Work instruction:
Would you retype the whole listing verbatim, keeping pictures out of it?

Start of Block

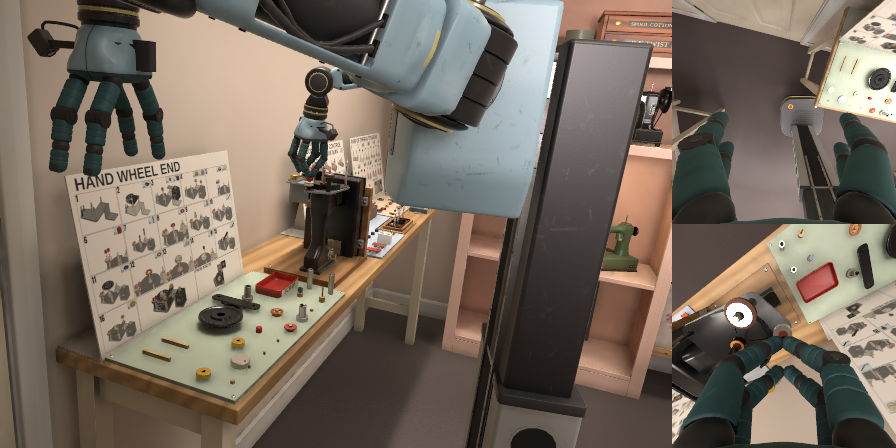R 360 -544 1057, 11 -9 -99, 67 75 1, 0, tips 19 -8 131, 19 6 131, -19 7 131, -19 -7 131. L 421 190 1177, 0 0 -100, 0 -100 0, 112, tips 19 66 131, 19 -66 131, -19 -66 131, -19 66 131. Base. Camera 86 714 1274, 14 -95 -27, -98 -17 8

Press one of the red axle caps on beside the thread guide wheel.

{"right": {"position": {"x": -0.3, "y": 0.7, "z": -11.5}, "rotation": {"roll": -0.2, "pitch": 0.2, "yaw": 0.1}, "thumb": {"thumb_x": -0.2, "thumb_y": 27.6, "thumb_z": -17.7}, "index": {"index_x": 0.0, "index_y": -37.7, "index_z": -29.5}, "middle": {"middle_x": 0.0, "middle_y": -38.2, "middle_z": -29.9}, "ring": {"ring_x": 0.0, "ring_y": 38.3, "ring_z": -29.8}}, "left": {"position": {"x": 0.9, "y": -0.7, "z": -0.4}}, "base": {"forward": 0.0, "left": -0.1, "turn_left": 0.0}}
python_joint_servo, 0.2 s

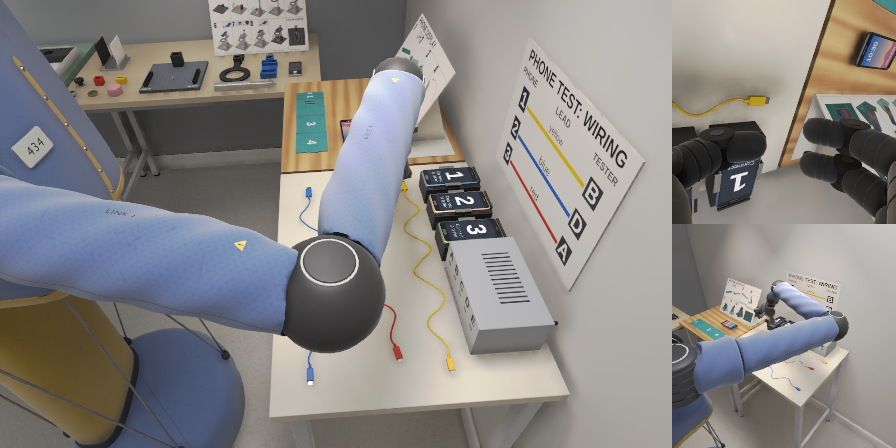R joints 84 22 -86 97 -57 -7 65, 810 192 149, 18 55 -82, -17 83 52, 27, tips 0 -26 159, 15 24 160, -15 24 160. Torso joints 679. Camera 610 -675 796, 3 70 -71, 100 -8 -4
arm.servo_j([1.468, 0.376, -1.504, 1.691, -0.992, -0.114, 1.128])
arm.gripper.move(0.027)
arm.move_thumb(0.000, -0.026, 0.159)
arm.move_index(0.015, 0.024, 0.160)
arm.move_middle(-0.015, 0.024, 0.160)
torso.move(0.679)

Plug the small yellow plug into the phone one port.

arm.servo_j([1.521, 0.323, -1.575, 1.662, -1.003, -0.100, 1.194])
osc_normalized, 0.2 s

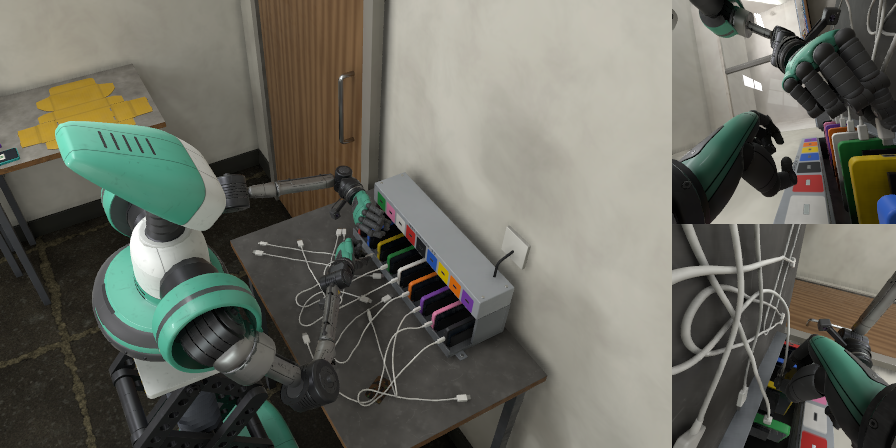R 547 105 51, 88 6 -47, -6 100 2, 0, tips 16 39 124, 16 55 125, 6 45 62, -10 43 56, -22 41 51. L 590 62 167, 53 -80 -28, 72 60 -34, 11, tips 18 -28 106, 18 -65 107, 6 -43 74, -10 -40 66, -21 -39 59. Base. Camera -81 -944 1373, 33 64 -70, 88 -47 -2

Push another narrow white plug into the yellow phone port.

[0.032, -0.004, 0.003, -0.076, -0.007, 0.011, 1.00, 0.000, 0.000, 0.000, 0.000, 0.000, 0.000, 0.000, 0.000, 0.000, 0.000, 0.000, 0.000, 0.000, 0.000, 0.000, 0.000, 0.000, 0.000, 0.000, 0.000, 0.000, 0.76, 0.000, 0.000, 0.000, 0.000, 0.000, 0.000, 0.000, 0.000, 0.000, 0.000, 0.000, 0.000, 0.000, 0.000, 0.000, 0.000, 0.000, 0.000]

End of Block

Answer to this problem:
R 360 -544 1057, 11 -9 -99, 67 75 1, 0, tips 19 -8 131, 19 6 131, -19 7 131, -19 -7 131. L 421 190 1177, 0 0 -100, 0 -100 0, 112, tips 19 66 131, 19 -66 131, -19 -66 131, -19 66 131. Base. Camera 86 714 1274, 14 -95 -27, -98 -17 8

Press one of the red axle caps on beside the thread guide wheel.

{"right": {"position": {"x": -0.3, "y": 0.7, "z": -11.5}, "rotation": {"roll": -0.2, "pitch": 0.2, "yaw": 0.1}, "thumb": {"thumb_x": -0.2, "thumb_y": 27.6, "thumb_z": -17.7}, "index": {"index_x": 0.0, "index_y": -37.7, "index_z": -29.5}, "middle": {"middle_x": 0.0, "middle_y": -38.2, "middle_z": -29.9}, "ring": {"ring_x": 0.0, "ring_y": 38.3, "ring_z": -29.8}}, "left": {"position": {"x": 0.9, "y": -0.7, "z": -0.4}}, "base": {"forward": 0.0, "left": -0.1, "turn_left": 0.0}}
python_joint_servo, 0.2 s

R joints 84 22 -86 97 -57 -7 65, 810 192 149, 18 55 -82, -17 83 52, 27, tips 0 -26 159, 15 24 160, -15 24 160. Torso joints 679. Camera 610 -675 796, 3 70 -71, 100 -8 -4
arm.servo_j([1.468, 0.376, -1.504, 1.691, -0.992, -0.114, 1.128])
arm.gripper.move(0.027)
arm.move_thumb(0.000, -0.026, 0.159)
arm.move_index(0.015, 0.024, 0.160)
arm.move_middle(-0.015, 0.024, 0.160)
torso.move(0.679)

Plug the small yellow plug into the phone one port.

arm.servo_j([1.521, 0.323, -1.575, 1.662, -1.003, -0.100, 1.194])
osc_normalized, 0.2 s

R 547 105 51, 88 6 -47, -6 100 2, 0, tips 16 39 124, 16 55 125, 6 45 62, -10 43 56, -22 41 51. L 590 62 167, 53 -80 -28, 72 60 -34, 11, tips 18 -28 106, 18 -65 107, 6 -43 74, -10 -40 66, -21 -39 59. Base. Camera -81 -944 1373, 33 64 -70, 88 -47 -2

Push another narrow white plug into the yellow phone port.

[0.032, -0.004, 0.003, -0.076, -0.007, 0.011, 1.00, 0.000, 0.000, 0.000, 0.000, 0.000, 0.000, 0.000, 0.000, 0.000, 0.000, 0.000, 0.000, 0.000, 0.000, 0.000, 0.000, 0.000, 0.000, 0.000, 0.000, 0.000, 0.76, 0.000, 0.000, 0.000, 0.000, 0.000, 0.000, 0.000, 0.000, 0.000, 0.000, 0.000, 0.000, 0.000, 0.000, 0.000, 0.000, 0.000, 0.000]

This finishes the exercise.